After college came marriage to a man connected with the family of a well known rajah. The husband was not only the holder of a University degree similar to her own, but a zealous social reformer, eloquent in his advocacy of women's freedom. Life promised well for Rukkubai. A year or two later a friend visited her behind the purdah (veil), with the doors of the world shut in her face. The zeal of the reforming husband could not stand against the petty persecutions of the older women of the family. "I wish," said Rukkubai, "that I had never known freedom. Now I have known--and lost."

Yet not all reformers are such. There are an increasing number whose deeds keep pace with their words. Such may be found among the members of The Servants of India Society, who spend part of the year in social studies; the remainder in carrying to ignorant people the message they have learned.

Such is the heritage of the Hindu woman of ancient freedom; centuries when traditions of repression have gripped with ever-tightening hold; to-day a new ferment in the blood, a new striving toward purposes half realized.

Of to-morrow, who can say? The future is hidden, but the chapters that follow may perhaps serve to bring us into touch with a few of the many forces that are helping to shape the day that shall be.


[Footnote 1: History of India, E.W. Thompson. Christian Literature Society, London and Madras, pp. 11-12.]

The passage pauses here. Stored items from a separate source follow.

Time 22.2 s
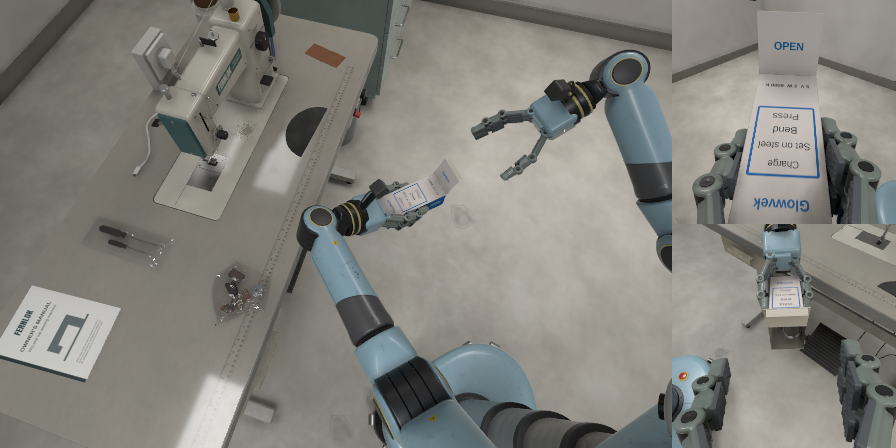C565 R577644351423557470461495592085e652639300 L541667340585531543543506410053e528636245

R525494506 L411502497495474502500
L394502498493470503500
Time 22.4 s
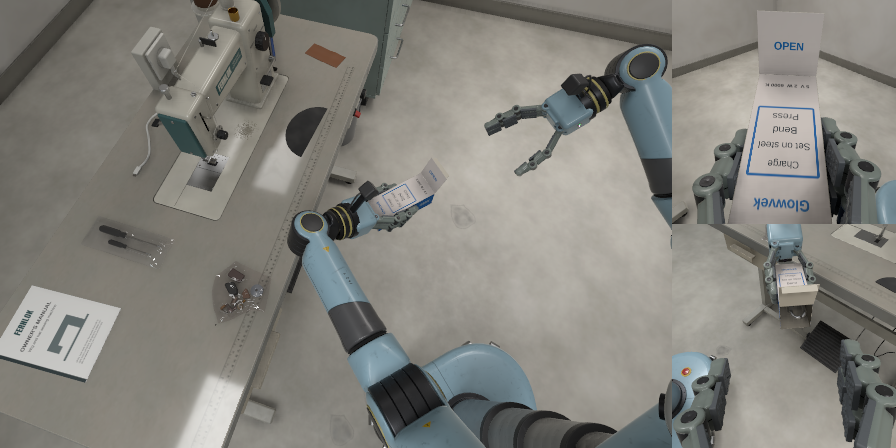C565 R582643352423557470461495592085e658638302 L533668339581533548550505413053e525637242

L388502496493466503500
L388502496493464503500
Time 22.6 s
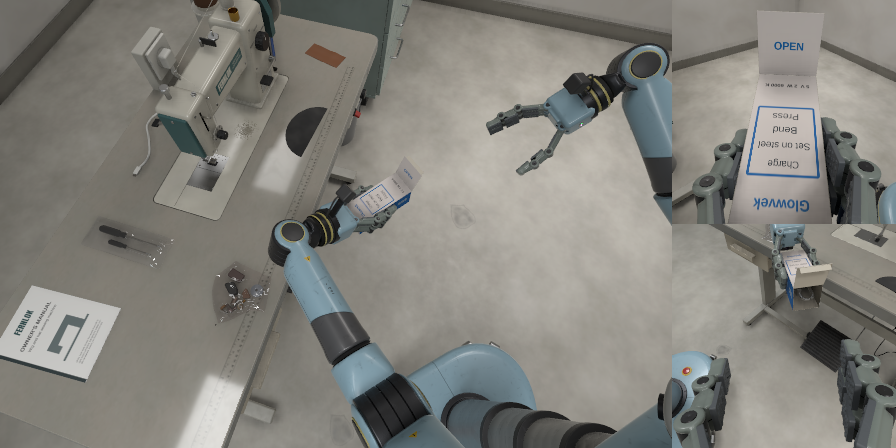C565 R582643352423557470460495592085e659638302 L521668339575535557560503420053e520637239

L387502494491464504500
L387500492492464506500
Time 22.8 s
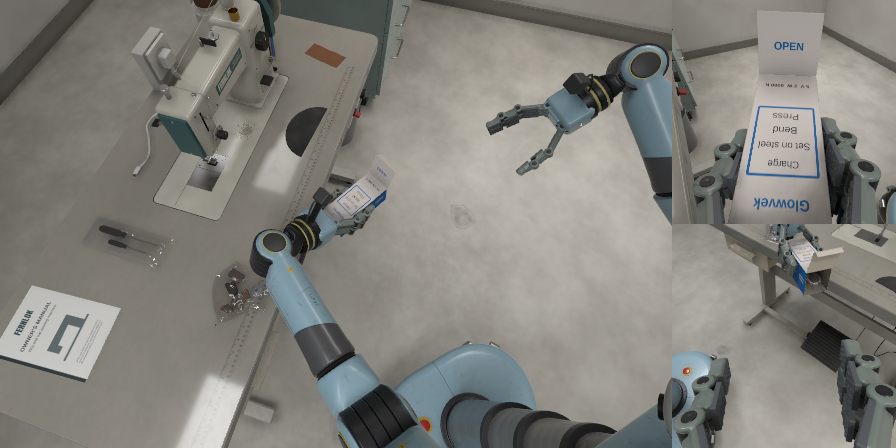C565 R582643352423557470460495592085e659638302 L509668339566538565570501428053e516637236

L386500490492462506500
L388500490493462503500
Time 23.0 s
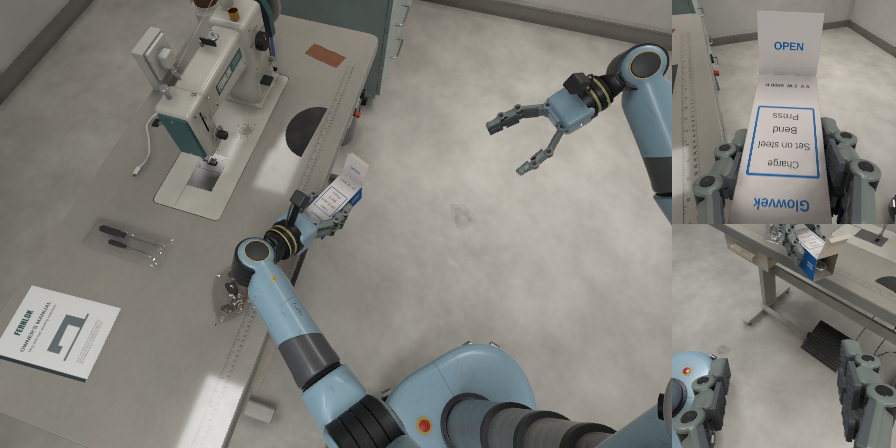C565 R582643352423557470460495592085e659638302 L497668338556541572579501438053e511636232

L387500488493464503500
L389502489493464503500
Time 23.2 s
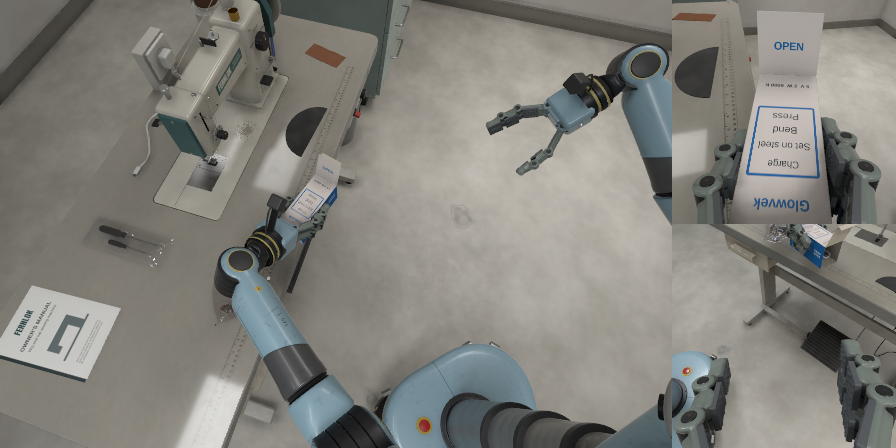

[Footnote 2: Outline of History, H.G. Wells. Vol. I, pp. 146-8.]

[Footnote 3: Outline of History, H.G. Wells, Vol. I, pp. 196-199.]

[Footnote 4: Outline of History, H.G. Wells, Vol. I, pp. 189-190.]

[Footnote 5: Ancient Times, Breasted, pp. 658-9.]

[Footnote 6: Code of Manu, Book 9, quoted Lux Christi, Mason, p. 14.]

[Footnote 7: India through the Ages, Florence Annie Steele, Routledge, pp. 95-104, 116-18.]